The Final Word: Creating a Sustainable, Trustworthy Business
Discounting may seem like a quick fix, but data and experience show it damages long-term relationships, trust, and revenue. Instead, focus on building confidence, deep discovery, and providing value. Your pricing will stand firm, your brand’s reputation will strengthen, and customers will stay and refer others. Remember: Buyers who shop only on discounts tend to churn faster and cost more. Focus on the relationship, the outcomes, and the ongoing value you deliver.
Next step: Download the Rascal Pricing Confidence Checklist and Brainstorm Tool to prepare for your next sales call. Say no to discounts, and yes to confidence.
To gain complimentary access to ALL workbooks, scripts, and playbooks that Michelle discusses on the Revenue Rascals Podcast, fill out the form below. It's just a one-time sign up and SUPER easy.
Frequently Asked Questions: Your Discounting Questions Answered
Is discounting ever justified?
In rare cases, such as trade-offs for multi-year contracts, quicker payments, or strategic deals, discounts can be appropriate. Always anchor the discount to a strategic business reason, not just closing urgency.
How can I train my team to avoid discounting?
Use role play, objection handling scripts, and storytelling to build confidence. Reinforce that slow discovery leads to better outcomes—less reliance on price cuts.
What replaces discounts in closing deals?

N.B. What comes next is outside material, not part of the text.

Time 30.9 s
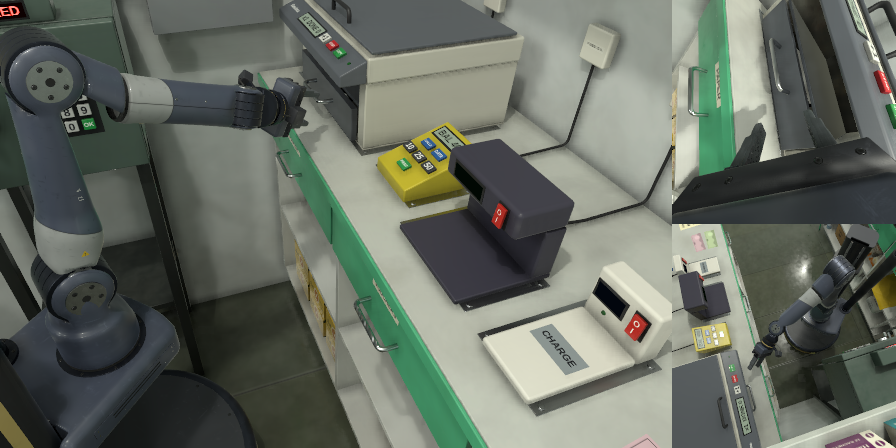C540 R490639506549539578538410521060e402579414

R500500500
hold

Focus on uncovering the prospect’s true pain points, anchoring to outcomes, offering value-adds, and creating timing urgency. These tactics foster trust and higher margins.
How do I communicate my full price confidently?
Lead with the full value and price, then discuss options or discounts as a strategic choice. Practice your pitch and objections in training sessions so responses feel instinctive.
Can tiered pricing reduce the need for discounts?
Absolutely. Tiered packages make it easier for prospects to choose an option that fits their needs and budget, boosting the likelihood of a sale without slashing prices.
Final Takeaway
Discounting feels like an easy win, but it’s a costly shortcut. Invest in your discovery process, craft compelling value narratives, and train your team to confidently hold their pricing lines. Your sustainable growth and reputation depend on it.
Remember: When you skip discounts, you protect your margins, build trust, and foster loyalty. All key ingredients for scaling long-term success.